6)運動と体重管理(目標:BMI 18.5〜24.9)
つぎに運動と体重管理についてです。
適度な運動は腎臓の負担を“間接的に”減らしてくれる生活習慣療法です。軽いウォーキングや体操、いわゆる有酸素運動を週に3〜5回、1回30分程度(週150分を目指す)続けることで、血圧や糖尿病、脂質異常症、肥満の改善につながり、間接的に腎臓を守ることになります。ただしeGFRが30 mL/min/1.73㎡未満の場合、心疾患を合併している方は個別の相談が必要になるので、主治医の先生に相談するようにして下さい。
そしてもうひとつ大切なのが体重管理です。
肥満があると、腎臓のフィルターである糸球体に負担がかかり、ろ過機能が早く悪くなることが知られています。
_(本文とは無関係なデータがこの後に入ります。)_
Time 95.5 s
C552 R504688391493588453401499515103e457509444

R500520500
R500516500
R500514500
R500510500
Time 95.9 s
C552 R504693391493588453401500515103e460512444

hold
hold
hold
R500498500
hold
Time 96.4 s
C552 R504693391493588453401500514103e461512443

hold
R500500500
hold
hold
体重を3〜5%落とすだけでも、尿たんぱくが減り、腎機能の進行がゆっくりになる可能性があります。無理な食事制限ではなく、バランスの取れた食事と軽い運動がポイントです。
7)禁煙と節酒
「タバコは腎臓の毛細血管を傷つける有害物質の塊です。
今こそ“やめどき”。禁煙は腎臓を守る最短ルートです。」喫煙者は非喫煙者に比べて末期腎不全(透析)に進行するリスクが1.5〜2倍になります。
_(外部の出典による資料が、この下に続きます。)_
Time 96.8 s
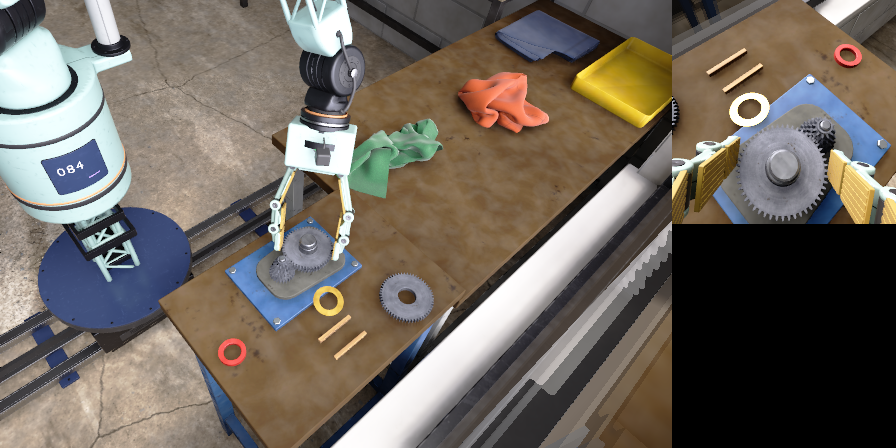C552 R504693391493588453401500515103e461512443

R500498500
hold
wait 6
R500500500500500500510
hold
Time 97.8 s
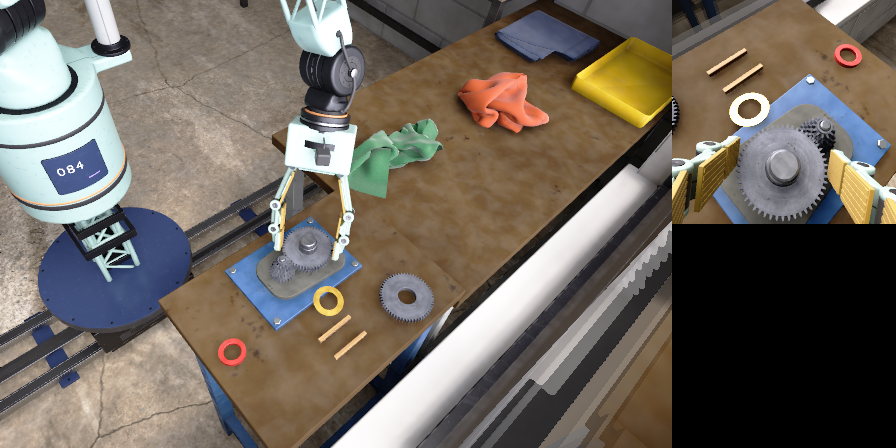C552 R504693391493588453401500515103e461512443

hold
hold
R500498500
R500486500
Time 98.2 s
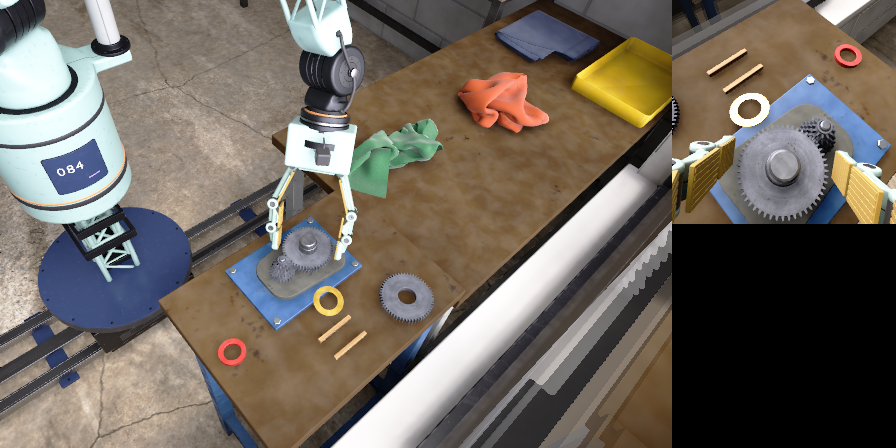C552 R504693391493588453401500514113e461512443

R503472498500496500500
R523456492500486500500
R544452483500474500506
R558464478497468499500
また、アルコールは節度ある適度な飲酒、一般に純アルコール20g/日程度が理想といわれています。特にビールや日本酒は高尿酸血症を助長し、腎結石や腎障害の一因になりますので、飲みすぎには気を付けましょう。
いかがでしょうか。どれも地味で当たり前のことだなーと思われる方もいるのではないでしょうか?そうです。当たり前のことを地道に頑張る。それが腎臓を守る最強の習慣なのです。